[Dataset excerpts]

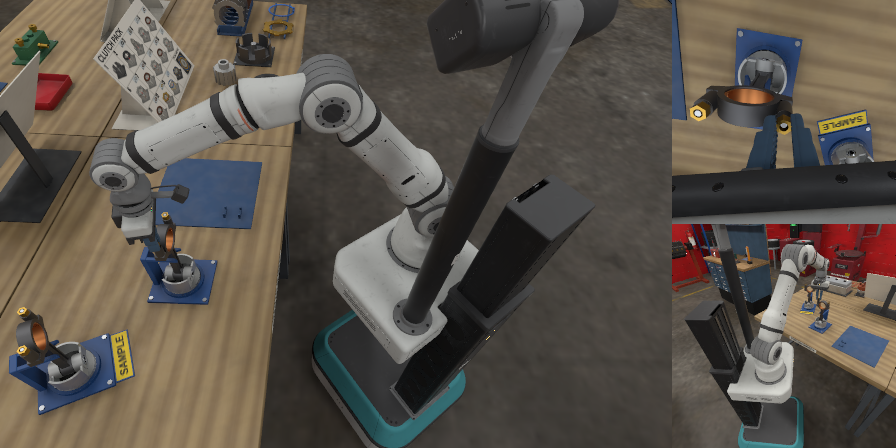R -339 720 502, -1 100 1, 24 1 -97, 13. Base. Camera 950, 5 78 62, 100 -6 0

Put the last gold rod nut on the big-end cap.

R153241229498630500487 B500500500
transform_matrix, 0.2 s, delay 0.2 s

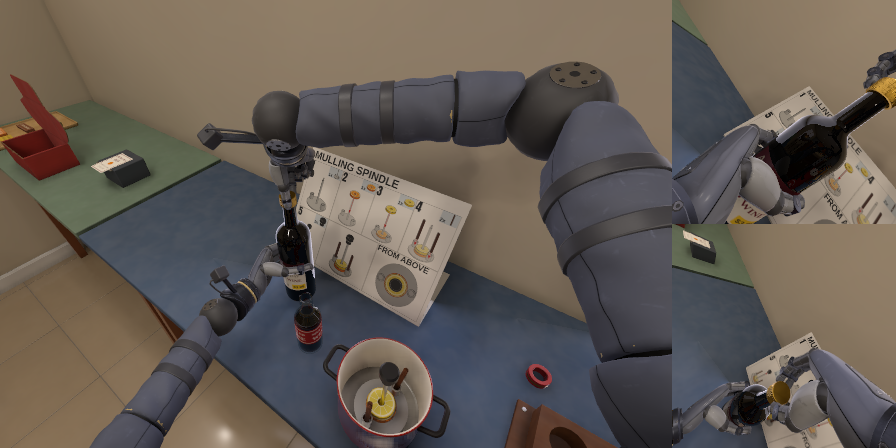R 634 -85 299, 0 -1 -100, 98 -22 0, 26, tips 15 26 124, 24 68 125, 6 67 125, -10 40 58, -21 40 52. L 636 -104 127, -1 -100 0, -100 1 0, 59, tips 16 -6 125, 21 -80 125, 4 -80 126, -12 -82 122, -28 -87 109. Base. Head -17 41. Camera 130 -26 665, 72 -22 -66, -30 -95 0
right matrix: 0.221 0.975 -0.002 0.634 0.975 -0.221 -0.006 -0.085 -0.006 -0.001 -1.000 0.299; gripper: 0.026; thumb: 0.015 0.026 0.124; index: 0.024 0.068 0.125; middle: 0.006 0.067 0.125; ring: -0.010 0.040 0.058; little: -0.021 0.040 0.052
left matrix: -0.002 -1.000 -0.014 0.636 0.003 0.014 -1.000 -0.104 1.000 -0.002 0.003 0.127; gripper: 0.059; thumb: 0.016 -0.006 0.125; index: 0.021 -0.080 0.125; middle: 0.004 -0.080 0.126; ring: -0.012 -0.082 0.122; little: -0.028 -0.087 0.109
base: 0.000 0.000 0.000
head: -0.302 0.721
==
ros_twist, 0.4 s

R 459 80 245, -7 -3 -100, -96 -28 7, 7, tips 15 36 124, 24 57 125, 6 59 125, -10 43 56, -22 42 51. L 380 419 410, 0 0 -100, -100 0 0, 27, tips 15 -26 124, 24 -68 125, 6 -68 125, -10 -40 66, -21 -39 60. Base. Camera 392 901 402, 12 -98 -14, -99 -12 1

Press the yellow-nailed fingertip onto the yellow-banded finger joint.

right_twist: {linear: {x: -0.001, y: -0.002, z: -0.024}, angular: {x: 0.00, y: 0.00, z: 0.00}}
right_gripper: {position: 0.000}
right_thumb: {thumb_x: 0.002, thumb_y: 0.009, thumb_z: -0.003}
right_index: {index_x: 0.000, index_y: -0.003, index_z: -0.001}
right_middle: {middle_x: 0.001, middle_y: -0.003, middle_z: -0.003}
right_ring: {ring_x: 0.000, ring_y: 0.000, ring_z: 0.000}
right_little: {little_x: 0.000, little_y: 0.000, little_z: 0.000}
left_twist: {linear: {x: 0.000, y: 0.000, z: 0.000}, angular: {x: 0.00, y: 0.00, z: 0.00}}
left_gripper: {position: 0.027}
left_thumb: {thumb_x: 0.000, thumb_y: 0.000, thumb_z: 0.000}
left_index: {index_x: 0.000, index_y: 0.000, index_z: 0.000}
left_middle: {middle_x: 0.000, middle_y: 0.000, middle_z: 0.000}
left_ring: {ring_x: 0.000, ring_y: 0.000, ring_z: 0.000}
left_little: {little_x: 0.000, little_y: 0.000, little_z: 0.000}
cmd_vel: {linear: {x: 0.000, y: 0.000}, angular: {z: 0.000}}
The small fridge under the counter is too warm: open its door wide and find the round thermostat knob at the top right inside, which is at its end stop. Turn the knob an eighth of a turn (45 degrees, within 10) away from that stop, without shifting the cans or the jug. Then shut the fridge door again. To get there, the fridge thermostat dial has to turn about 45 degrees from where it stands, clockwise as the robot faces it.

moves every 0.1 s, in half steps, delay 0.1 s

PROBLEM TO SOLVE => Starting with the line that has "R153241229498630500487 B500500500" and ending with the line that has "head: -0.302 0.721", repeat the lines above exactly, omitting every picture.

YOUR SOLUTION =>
R153241229498630500487 B500500500
transform_matrix, 0.2 s, delay 0.2 s

R 634 -85 299, 0 -1 -100, 98 -22 0, 26, tips 15 26 124, 24 68 125, 6 67 125, -10 40 58, -21 40 52. L 636 -104 127, -1 -100 0, -100 1 0, 59, tips 16 -6 125, 21 -80 125, 4 -80 126, -12 -82 122, -28 -87 109. Base. Head -17 41. Camera 130 -26 665, 72 -22 -66, -30 -95 0
right matrix: 0.221 0.975 -0.002 0.634 0.975 -0.221 -0.006 -0.085 -0.006 -0.001 -1.000 0.299; gripper: 0.026; thumb: 0.015 0.026 0.124; index: 0.024 0.068 0.125; middle: 0.006 0.067 0.125; ring: -0.010 0.040 0.058; little: -0.021 0.040 0.052
left matrix: -0.002 -1.000 -0.014 0.636 0.003 0.014 -1.000 -0.104 1.000 -0.002 0.003 0.127; gripper: 0.059; thumb: 0.016 -0.006 0.125; index: 0.021 -0.080 0.125; middle: 0.004 -0.080 0.126; ring: -0.012 -0.082 0.122; little: -0.028 -0.087 0.109
base: 0.000 0.000 0.000
head: -0.302 0.721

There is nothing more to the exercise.